From Equation (7), we get:

$$j_1=j_1\left(t\right)=\frac{I_c(t)}{F}$$

Multiply Equation (9) by $\frac{\partial \varphi }{\partial x}$, then, taking into account equation (8), we have:

$$\frac{\partial \varphi }{\partial x}\frac{{\partial }^2\varphi }{\partial x^2}=\frac{RT}{{\epsilon }_a{D}_1}{j}_1$$

$$\frac{1}{2}{\left[\frac{\partial \varphi }{\partial x}\right]}^2=\frac{RT}{{\epsilon }_a{D}_1}{j}_{1}x+\beta$$

or

$$\frac{\partial \varphi }{\partial x}=-\sqrt{2\frac{RT}{{\epsilon }_a{D}_1}{j}_{1}x+\beta }$$

(10)

where $\beta >0$ is the integration constant. From (8) and (10), we have:

$$C_1(t,x)=\frac{j_{1}RT}{F{D}_1\sqrt{2\frac{RT}{{\epsilon }_a{D}_1}{j}_{1}x+\beta }}$$

or

$$C_1(t,x)=\frac{RT}{F^2{D}_1\sqrt{\frac{2RT}{{\epsilon }_{a}F{D}_1}{I}_c(t)x+\beta }}{I}_c(t)$$

From this formula, it can be seen that $C_1(t,x)$ monotonously decreases in $x$ in the extended SCR and reaches a minimum on its right border. In addition, as the current density increases, the minimum value decreases, which coincides with the numerical solution.

In order to understand the role and significance of the occurrence and growth of a local maximum, it is necessary to study its dependence on the input parameters of the problem, such as the initial and boundary concentrations, the rate of growth of the potential jump, the composition of the electrolyte solution, etc.

3.2. Dependence of the Local Maximum in the Diffusion Layer on the Boundary Concentration of $C_{1m}$

Consider the dependence of the local maximum on the parameter $C_{1m}$, which characterizes the exchange capacity of the membrane.

The value in Figure 2 increases by the formula $C_{1m}=0.5·t$, with the local maximum appearing and disappearing.
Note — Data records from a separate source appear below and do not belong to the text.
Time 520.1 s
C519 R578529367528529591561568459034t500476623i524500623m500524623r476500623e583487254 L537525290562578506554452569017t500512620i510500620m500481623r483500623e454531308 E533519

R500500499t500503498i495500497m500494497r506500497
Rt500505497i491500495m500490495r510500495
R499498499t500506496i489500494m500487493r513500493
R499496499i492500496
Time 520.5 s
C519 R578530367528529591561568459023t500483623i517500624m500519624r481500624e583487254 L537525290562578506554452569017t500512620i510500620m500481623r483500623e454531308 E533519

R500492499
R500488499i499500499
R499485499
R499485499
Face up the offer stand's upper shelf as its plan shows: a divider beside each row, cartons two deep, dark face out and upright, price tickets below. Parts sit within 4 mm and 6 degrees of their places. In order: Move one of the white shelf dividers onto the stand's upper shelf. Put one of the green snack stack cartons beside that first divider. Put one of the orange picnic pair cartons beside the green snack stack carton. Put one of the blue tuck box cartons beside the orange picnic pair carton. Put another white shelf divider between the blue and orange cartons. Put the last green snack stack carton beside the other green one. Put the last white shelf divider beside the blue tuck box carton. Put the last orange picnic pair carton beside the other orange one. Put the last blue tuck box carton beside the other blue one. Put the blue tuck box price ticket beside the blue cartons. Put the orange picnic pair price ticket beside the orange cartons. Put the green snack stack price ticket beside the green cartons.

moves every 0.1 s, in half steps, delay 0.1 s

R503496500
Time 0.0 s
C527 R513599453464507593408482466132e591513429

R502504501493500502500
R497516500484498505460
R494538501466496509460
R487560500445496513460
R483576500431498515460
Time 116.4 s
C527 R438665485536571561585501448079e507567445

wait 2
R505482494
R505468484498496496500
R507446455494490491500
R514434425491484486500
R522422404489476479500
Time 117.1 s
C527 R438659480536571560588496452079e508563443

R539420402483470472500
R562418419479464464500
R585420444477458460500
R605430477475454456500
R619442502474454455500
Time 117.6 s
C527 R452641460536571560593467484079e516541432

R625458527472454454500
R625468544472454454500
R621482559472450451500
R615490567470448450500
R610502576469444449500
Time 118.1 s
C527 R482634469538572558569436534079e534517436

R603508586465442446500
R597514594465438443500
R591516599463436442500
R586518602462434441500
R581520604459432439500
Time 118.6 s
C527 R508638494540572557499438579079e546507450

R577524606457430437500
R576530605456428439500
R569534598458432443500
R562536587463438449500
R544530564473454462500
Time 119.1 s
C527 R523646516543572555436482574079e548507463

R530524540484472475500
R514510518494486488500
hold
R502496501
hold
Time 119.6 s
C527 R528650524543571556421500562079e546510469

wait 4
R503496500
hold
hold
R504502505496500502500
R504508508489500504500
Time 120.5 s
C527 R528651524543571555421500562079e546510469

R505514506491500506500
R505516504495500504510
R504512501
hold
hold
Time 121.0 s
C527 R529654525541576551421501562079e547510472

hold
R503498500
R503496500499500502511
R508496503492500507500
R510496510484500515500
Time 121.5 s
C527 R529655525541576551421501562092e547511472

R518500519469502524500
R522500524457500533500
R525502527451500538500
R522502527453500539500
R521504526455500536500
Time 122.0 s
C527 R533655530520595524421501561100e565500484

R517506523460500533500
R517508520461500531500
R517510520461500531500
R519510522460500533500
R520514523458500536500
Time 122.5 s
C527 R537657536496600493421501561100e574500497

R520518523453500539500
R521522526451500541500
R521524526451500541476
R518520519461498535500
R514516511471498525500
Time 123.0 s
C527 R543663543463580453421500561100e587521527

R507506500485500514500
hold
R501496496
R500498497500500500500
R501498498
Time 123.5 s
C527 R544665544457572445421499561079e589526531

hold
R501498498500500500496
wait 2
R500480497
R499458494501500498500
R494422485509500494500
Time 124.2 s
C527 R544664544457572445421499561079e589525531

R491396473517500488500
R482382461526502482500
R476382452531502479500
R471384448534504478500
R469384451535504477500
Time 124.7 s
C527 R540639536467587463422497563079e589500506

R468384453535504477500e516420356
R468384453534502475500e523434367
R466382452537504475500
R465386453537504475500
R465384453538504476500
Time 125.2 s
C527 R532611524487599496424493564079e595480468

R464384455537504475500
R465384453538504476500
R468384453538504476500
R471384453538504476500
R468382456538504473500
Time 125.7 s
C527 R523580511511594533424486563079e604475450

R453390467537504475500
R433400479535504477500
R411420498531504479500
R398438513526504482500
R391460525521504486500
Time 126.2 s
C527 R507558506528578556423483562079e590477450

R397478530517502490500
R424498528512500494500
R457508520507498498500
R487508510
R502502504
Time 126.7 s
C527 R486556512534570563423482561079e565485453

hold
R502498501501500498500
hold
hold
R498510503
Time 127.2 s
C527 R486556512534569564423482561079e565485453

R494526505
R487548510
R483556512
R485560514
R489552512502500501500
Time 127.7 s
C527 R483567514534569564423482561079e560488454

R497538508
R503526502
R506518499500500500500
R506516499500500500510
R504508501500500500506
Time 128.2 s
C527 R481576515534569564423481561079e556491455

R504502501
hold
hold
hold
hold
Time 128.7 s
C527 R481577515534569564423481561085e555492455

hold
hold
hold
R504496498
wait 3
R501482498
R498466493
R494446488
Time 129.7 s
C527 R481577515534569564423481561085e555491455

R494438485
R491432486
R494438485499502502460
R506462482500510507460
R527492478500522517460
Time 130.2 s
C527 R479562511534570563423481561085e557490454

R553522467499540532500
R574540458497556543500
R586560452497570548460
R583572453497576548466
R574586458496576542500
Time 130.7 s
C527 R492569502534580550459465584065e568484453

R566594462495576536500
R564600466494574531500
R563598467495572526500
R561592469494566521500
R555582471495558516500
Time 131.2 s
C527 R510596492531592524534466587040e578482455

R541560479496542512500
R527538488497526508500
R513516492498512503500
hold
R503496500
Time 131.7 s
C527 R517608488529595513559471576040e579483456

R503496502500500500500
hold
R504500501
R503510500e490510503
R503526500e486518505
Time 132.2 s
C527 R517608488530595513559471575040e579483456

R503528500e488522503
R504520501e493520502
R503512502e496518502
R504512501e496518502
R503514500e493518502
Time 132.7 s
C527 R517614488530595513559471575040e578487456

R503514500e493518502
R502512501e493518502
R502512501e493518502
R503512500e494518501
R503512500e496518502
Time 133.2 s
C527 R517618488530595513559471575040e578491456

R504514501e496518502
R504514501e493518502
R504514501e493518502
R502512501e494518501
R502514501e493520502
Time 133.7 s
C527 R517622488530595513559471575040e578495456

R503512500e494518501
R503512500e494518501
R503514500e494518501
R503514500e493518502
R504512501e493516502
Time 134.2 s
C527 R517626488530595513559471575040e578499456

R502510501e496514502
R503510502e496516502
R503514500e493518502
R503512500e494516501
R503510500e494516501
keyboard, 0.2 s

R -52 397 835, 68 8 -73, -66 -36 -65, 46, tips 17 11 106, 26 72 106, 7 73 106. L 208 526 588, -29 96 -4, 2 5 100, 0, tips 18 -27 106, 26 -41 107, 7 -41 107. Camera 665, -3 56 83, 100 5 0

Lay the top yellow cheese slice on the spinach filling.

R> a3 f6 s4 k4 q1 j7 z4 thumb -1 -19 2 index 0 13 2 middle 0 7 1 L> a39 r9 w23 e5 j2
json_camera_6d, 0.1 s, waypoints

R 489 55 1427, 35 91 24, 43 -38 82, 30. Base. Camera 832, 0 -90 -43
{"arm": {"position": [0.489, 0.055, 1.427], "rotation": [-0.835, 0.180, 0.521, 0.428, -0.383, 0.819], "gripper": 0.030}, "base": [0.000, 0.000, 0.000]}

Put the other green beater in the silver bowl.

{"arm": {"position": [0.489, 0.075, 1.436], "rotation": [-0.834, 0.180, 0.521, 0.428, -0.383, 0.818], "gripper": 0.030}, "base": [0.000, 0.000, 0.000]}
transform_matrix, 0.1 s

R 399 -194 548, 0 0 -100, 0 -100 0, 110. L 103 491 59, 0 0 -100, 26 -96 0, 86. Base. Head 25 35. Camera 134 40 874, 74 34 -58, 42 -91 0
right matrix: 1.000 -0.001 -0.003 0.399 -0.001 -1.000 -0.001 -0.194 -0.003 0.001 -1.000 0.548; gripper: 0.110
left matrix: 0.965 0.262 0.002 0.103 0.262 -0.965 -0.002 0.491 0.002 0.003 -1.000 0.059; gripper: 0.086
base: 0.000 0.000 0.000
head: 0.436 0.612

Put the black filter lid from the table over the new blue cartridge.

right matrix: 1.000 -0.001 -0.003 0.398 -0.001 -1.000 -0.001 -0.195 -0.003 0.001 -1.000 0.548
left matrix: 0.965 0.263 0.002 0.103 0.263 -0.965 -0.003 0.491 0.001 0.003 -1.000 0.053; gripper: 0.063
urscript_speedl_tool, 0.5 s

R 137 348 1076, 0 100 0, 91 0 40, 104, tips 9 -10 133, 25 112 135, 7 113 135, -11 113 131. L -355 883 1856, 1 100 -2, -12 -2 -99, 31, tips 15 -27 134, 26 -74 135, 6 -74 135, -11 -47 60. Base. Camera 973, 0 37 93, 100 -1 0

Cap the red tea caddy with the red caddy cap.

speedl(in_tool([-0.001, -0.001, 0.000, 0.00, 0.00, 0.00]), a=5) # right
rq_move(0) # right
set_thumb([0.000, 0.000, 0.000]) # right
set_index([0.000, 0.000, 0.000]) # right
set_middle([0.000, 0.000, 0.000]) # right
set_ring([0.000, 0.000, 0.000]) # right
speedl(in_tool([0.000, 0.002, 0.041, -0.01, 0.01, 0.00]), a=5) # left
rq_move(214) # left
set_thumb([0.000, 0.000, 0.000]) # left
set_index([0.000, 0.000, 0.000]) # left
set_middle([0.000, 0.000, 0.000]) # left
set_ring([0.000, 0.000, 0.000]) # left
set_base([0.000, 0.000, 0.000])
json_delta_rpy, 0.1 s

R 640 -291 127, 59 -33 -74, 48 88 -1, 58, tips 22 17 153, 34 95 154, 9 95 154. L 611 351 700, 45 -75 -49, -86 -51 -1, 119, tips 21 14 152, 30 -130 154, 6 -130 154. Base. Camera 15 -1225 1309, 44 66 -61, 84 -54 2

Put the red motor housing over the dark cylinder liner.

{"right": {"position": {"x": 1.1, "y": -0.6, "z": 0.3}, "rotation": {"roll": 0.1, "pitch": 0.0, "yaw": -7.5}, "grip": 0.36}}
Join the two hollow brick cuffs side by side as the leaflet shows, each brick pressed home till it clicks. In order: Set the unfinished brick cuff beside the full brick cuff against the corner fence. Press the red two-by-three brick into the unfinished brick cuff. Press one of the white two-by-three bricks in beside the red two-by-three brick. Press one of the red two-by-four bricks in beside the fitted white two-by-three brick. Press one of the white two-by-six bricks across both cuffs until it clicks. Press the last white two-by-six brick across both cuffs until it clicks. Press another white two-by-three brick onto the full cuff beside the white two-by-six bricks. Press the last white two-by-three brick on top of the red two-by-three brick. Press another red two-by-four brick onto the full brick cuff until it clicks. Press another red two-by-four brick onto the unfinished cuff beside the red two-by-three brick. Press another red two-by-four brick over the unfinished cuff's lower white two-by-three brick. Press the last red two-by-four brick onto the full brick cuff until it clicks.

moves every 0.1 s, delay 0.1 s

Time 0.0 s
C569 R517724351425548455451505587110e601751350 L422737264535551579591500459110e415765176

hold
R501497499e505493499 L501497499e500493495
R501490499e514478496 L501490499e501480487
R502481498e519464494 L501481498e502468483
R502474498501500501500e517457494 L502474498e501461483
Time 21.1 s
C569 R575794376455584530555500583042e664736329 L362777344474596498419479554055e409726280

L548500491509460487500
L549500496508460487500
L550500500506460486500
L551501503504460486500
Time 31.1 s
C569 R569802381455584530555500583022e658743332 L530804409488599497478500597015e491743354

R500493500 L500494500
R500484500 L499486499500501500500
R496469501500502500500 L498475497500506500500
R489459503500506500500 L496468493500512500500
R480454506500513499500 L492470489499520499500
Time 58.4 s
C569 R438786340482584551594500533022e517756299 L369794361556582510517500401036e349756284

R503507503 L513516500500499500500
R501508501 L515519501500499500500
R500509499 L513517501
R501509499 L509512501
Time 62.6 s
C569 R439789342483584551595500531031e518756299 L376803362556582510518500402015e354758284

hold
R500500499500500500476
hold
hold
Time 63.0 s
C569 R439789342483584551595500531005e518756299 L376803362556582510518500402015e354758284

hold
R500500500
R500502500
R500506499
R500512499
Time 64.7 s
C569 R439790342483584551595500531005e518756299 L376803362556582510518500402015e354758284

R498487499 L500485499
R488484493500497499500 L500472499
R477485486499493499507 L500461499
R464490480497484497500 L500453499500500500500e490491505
The point of the local maximum is shifted to the right, but the value does not change much (Figure 2a,b). At the same time, the local minimum is gradually filled with increasing $C_{1m}$ (the value of the local minimum increases) and it is first compared and then surpassed (Figure 2c,d).

Thus, it can be concluded that the local maximum of the space charge appears due to the limited exchange capacity of the membrane at a given potential jump, i.e., the local maximum of the space charge appears due to the presence of a local minimum of the space charge at the surface of the CEM.

3.3. Soliton-like Charge Wave. Dependence of the Local Maximum (Minimum) Charge on the Growth Rate of the Potential Jump $d$

Consider a non-stationary model of transport in the diffusion layer of the CEM (1–5) with a linear growth of the potential jump ${\Delta }_r\varphi (t,H)=-d·t$.

The calculations are at times greater than a certain critical $t_k$, at which point the potential jump ${\Delta }_r\varphi (t_k,H)=-d·t_k$ corresponds to the limiting current density and a local maximum of the space charge appears as a single soliton-like wave begins to move into the depth of the solution. Unlike true solitons, this wave has a charge. In addition, it changes its size and shape.

With a decrease in the growth rate of the potential jump $d$, the space charge wave becomes less pronounced, but remains.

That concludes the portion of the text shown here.